I stayed there for the remaining journey home, perched with a single bum cheek on the tiny middle seat between their gigantic car-seats, hair blowing wildly in the wind of the open windows and staring at my happy toddler, sure that there was no way this was over.

We made it home, spilling out onto the drive and releasing both kids. Lochie's situation was so dire that I took her pants off in the car and left the overfull and shredded remains of her diaper in a horrific mess in her car seat, plastic bags and all. Paul would be getting out the pressure-washer, that was certain. Relieved that there didn't seem to be any more coming we brought the kids inside and I went off to the bathroom to clean myself up as Paul tackled Lochs with a pack of wet-wipes on the couch. I was in the midst of scrubbing under my nails when I heard more screaming and a "nnnnooooooOOOOOOOO!" from the living room. I yelled to Paul to find out what was happening as I started down the hall when he shouted back "Run a bath!"

"What?
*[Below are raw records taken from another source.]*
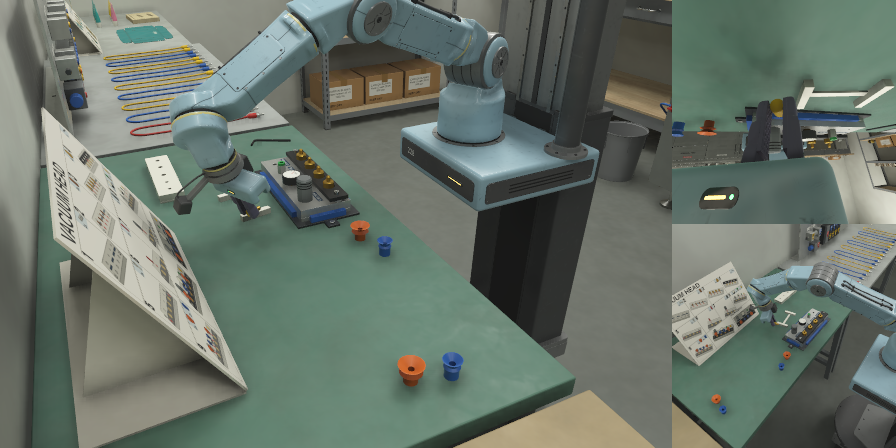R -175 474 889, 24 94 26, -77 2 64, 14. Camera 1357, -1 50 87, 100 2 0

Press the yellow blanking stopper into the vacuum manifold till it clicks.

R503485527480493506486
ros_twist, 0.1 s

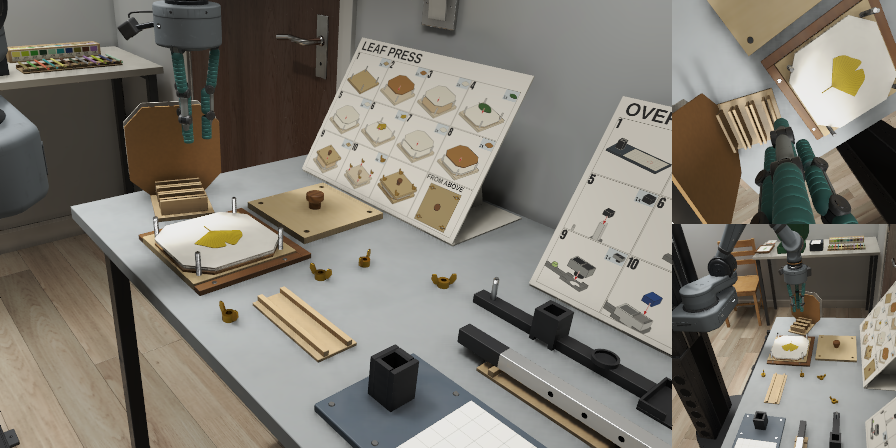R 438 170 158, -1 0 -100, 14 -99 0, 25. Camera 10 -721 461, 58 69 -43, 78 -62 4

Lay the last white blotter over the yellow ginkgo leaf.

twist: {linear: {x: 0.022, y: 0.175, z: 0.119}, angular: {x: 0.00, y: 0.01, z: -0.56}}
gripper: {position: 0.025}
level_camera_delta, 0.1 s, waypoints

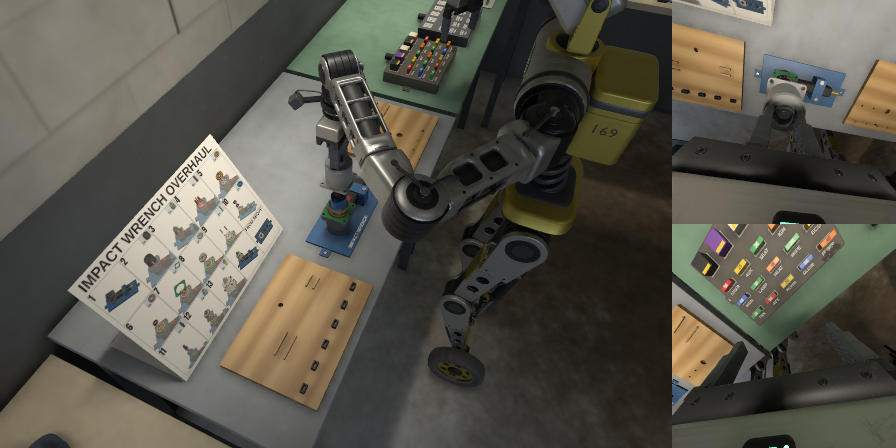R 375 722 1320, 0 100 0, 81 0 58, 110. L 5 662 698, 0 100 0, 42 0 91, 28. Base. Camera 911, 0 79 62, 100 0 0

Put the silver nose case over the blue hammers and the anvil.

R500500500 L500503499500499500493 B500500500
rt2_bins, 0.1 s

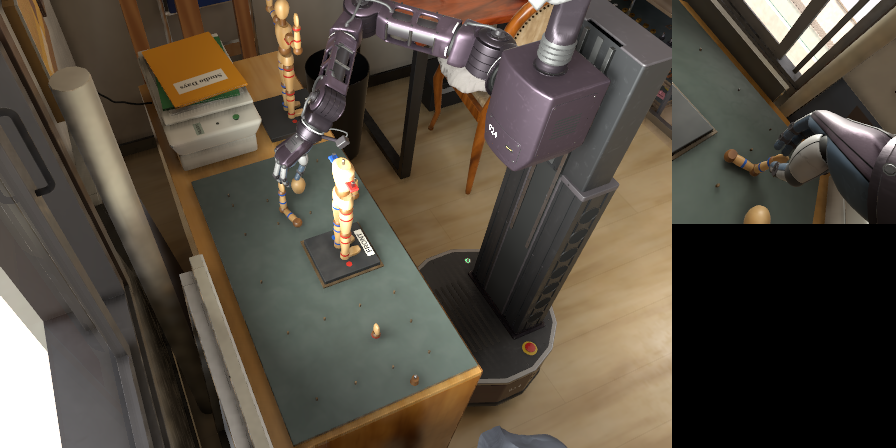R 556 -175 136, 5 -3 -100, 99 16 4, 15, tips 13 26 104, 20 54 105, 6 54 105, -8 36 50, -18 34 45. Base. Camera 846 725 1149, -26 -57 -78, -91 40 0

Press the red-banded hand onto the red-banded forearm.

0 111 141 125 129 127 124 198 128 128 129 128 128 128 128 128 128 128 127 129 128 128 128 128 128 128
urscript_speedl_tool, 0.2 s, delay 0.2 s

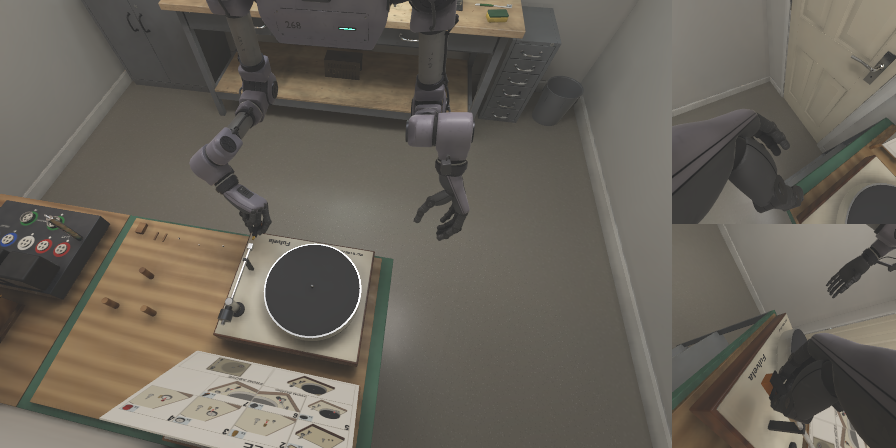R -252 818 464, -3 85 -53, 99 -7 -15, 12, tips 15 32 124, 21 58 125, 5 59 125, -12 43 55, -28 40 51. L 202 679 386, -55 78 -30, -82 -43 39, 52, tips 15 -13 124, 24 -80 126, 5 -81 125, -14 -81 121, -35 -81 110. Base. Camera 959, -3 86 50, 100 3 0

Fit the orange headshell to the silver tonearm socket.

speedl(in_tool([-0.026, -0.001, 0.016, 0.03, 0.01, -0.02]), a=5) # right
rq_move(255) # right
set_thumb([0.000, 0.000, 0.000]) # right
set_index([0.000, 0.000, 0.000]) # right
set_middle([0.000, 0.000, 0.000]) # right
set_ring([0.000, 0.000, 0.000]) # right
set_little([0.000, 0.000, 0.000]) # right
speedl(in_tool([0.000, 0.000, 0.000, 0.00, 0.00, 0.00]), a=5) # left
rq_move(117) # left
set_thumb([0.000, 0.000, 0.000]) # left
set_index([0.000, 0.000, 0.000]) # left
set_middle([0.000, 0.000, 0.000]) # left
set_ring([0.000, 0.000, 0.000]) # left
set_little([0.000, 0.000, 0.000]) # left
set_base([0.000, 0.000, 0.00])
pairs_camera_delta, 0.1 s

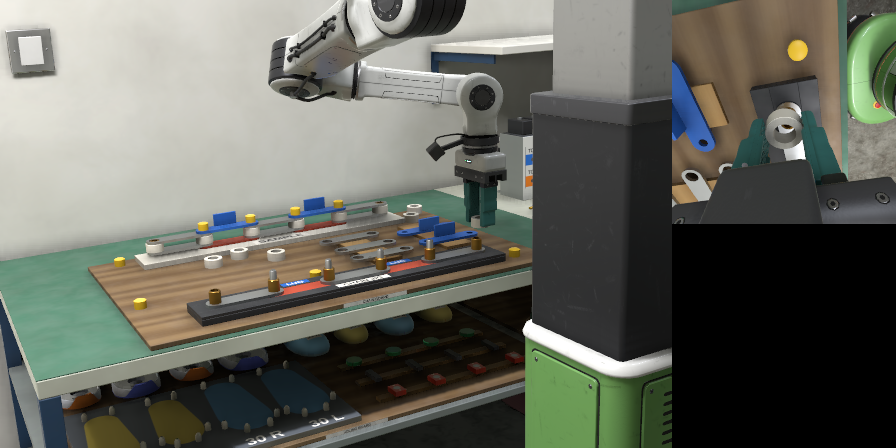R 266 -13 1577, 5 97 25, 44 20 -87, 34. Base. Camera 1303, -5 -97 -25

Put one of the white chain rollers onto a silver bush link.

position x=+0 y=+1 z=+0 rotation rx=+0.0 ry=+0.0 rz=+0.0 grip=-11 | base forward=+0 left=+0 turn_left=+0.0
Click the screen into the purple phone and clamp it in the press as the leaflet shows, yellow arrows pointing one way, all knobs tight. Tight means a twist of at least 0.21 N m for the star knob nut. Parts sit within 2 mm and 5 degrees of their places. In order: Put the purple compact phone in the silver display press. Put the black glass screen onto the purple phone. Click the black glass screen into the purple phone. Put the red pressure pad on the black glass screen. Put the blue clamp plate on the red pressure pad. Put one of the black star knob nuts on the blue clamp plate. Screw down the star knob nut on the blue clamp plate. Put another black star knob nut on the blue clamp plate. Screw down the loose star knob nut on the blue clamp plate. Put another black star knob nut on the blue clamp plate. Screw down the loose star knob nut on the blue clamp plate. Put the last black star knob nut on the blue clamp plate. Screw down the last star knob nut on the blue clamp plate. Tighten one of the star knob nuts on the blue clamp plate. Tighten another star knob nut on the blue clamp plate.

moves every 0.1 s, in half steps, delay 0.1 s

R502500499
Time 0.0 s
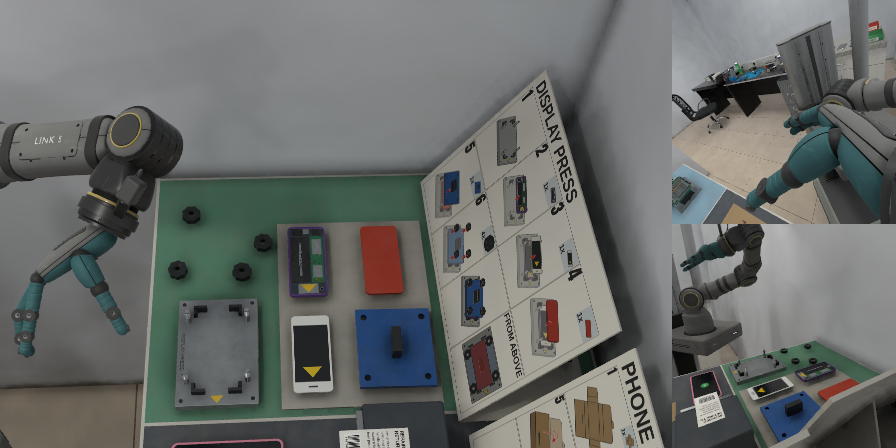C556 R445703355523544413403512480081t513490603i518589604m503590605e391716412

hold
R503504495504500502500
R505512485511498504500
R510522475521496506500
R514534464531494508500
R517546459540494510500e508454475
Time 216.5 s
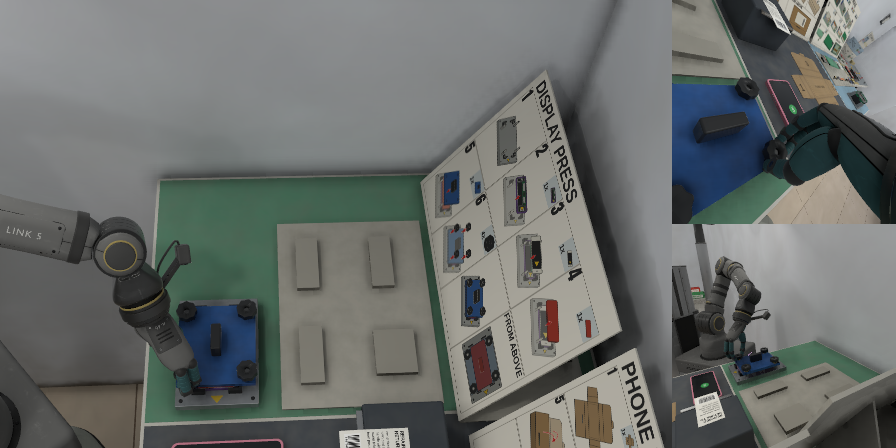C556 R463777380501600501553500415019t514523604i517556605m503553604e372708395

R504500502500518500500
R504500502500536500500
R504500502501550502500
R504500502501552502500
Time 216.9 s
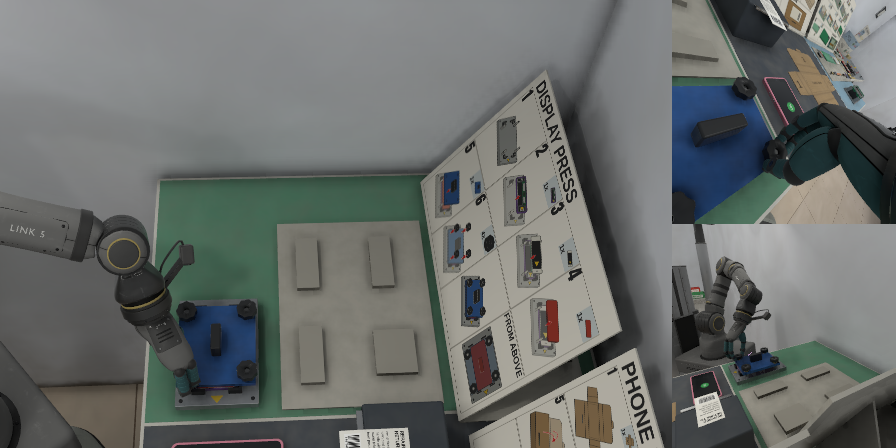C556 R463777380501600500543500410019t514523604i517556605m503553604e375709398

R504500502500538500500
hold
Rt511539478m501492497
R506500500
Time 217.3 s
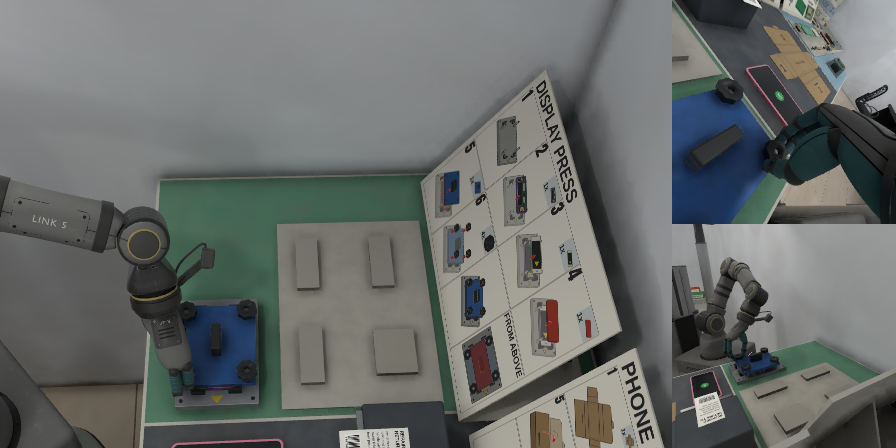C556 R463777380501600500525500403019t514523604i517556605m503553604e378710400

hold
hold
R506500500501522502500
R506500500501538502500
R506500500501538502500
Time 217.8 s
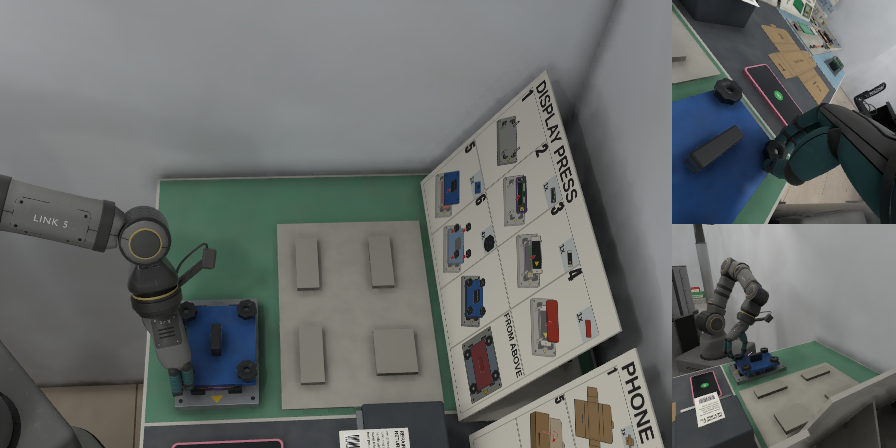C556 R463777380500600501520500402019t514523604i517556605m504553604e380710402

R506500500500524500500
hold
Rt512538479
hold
What happened? Did she go again? Is it on the couch?"

"It's too late for the couch! Don't come in here! Just run a bath!"

"What do you mean it's too late for the couch?!"

"Run. A. BATH!"

"Do you want bubbles?"


Never, ever in our lives have we dealt with so much poop at once. The next time we ate Indian food as a family we ordered in, the kids were naked, the couch was covered in a sheet and the potty was within arm's reach.

'Cause hey, who doesn't love a good tikka masala?